極楽(名古屋市名東区)に住みながら、当分悟りの開けそうにない一家の毎日を綴ります。
専門である病理学の啓蒙活動も。

極楽息子(大)の読書

2013年05月27日 | 極楽日記(読書、各種鑑賞)

 極楽息子(大)はルパンを愛読しているようです。この南洋一郎翻訳のシリーズは私も持っていてよく読みました。南さんは戦前に「少年倶楽部」に連載した冒険小説がベストセラーになった作家であり、一連のルパン物も翻訳と言うよりは改作により人気を博したようです。

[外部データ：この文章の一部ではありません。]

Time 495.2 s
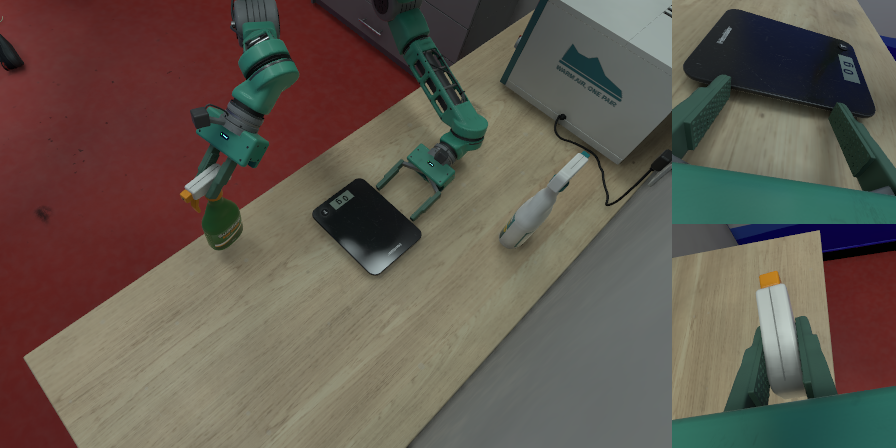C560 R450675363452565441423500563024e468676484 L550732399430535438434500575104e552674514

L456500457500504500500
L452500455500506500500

 他の訳者による(原文の逐語訳に近いと思われる)訳でルパンを読んでみると、当時の小説のスタイルと思われる詳しい情景描写やエスプリの効いた長々しい会話などが、少年少女を対象に考えた場合はかなり読みにくかろうと思わせるのは確かで、子供向け冒険小説の乗りのいい筆致でルパンを再創造した南さんは、改作による批判を受けるものの、日本に多くのファンを得ることに成功しました。

 世界的な知名度があると思われているルパンシリーズは、意外にも本国フランスと日本以外ではあまり知られていません。これはドイルやクリスティーの作品が世界でロングセラーとなり、何度も映画やテレビシリーズになっているのに、ルパンの映像化が極端に少ないのを見ても納得できます。日本ではルパンへのオマージュが「ルパン三世」を生み出したほどの国民的な知名度があるのは、南さんの功績が大きいと考えていいでしょう。

 こっちは学校の図書館から借りて来たそうです。英語を始めたばかりでいきなり英語の詩集とは大胆ですな。まあ、語学に限らず学問では大胆、身の程知らず、猪突猛進は大いに結構です。失敗を恐れるのは家族を養う重圧が掛かってからでよろしい。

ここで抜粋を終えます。